Efficient Gene Delivery to Chronic Lymphocytic Leukemia (CLL) Cells with Microbubbles Bearing ROR1 Antibody

Abstract 2857

Patients of chronic lymphocytic leukemia (CLL) typically develop progressive immune deficiency, which impairs their response to vaccines. Prior studies showed that infusions of autologous CLL cells transduced ex vivo with adenovirus encoding CD154 could elicit anti-leukemia immune responses. However, the need for high amounts of high-titer adenovirus complicates this approach and handicaps clinical development. A recently developed technology, known as microbubbles, could be activated using safe ultrasound (U/S) energy, potentially providing a new tool with which to affect gene delivery. In this study, we examined whether microbubble-technology could effectively transfect CLL B cells ex vivo or in vivo.

To target CLL cells with microbubbles, we used newly generated mAb specific for ROR1, a surface antigen expressed on CLL B cells, but not on normal B cells or most other adult tissues. Anti-ROR1 mAb was incorporated into the lipid shell of microbubble, which was composed with DSPC and DSPE-PEG2000-Maleimide via maleimide chemistry. We examined whether targeting the microbubbles with anti-ROR1 mAb improved our transfection efficiency for ROR1+ CLL cells.
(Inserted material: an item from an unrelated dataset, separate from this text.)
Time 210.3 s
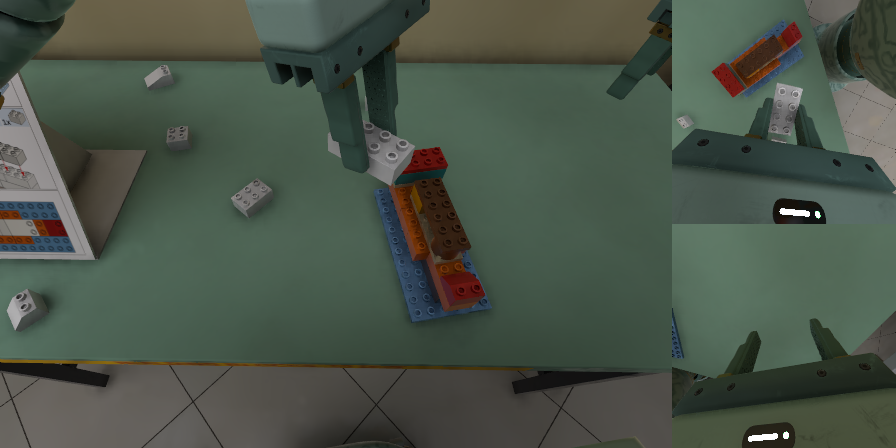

For this we generated microbubbles tagged with anti-ROR1 mAb or control Ig and incubated these with fresh whole blood from patients with CLL. We found that targeted bubbles specifically bound to CD19+CD5+ CLL cells, but not to other cells, including RBCs. Next we examined whether anti-ROR1-tagged microbubbles or non-targeted microbubbles could transfect CLL cells with an expression plasmid (pGFP) encoding green-fluorescence protein (GFP). Isolated CLL cells were incubated with pGFP-laden microbubbles for 1 hour at 37° C. Following this the preparations were exposed to ultrasound at 2w/cm² and 50% duty cycle or left untreated. After 48 hours culture, the cells were collected and stained with propidium iodide (PI) and examined via flow cytometry. Using these conditions, CLL cells in all treatment groups retained high viability (>80%). CLL cells incubated with anti-ROR1 mAb-tagged microbubbles expressed high levels of GFP provided they had also been exposed to ultrasound; CLL cells treated with anti-ROR1-mAb-tagged microbubbles that did not receive ultrasound treatment remained negative for expression of GFP. Similarly, CLL cells treated with non-targeted pGFP-laden microbubbles did not express GFP regardless of whether they also received ultrasound treatment.
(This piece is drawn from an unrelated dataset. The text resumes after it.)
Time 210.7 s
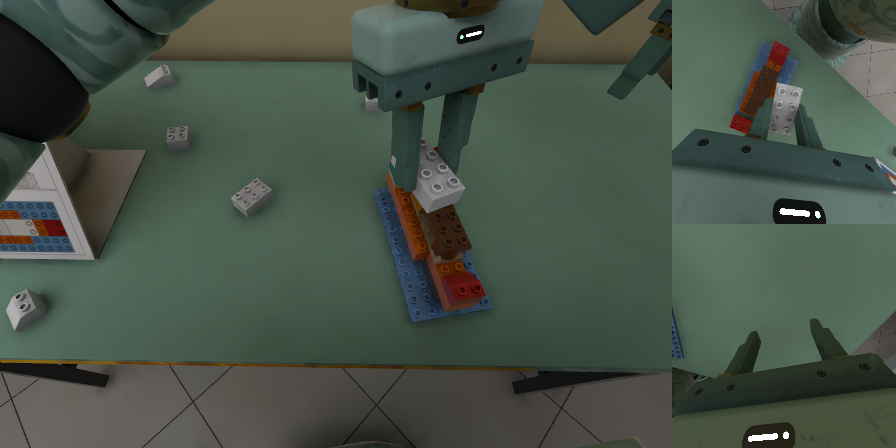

We also examined whether anti-ROR1-mAb-tagged microbubbles could transfect CLL cells in vivo. For this 10⁷ human CLL B cells were injected into the peritoneum of each RAG-2^−/−/ γ_c^−/− mouse. Five minutes later, anti-ROR1-mAb-tagged microbubbles or non-targeted microbubbles laden with expression vectors encoding GFP and luciferase were injected into the peritoneum of each animal. Ten minutes later groups of animals did or did not receive treatment with ultrasound at 2w/cm² and 50% duty cycle for 1 min. Forty-eight hours later mice were examined for reporter gene expression via whole body imaging. The group of animals that received anti-ROR1-mAb-tagged microbubbles and ultrasound treatment all had high-level expression of luciferase. Cells were recovered from the mice via peritoneal lavage. Immunofluorescence studies confirmed that only ROR1+CD5+ cells expressed GFP. In contrast mice injected with anti-ROR1-mAb-tagged microbubbles but did not receive treatment with ultrasound had no detectable luciferase activity. Groups of mice that were treated with non-targeted microbubbles also had negligible leuciferase activity regardless of whether they received ultrasound treatment. This study reveals that anti-ROR1-mAb tagged microbubbles that are activated by extracorporeal ultrasound treatment can be effective vehicles for specific delivery of genes into CLL cells ex vivo and in vivo.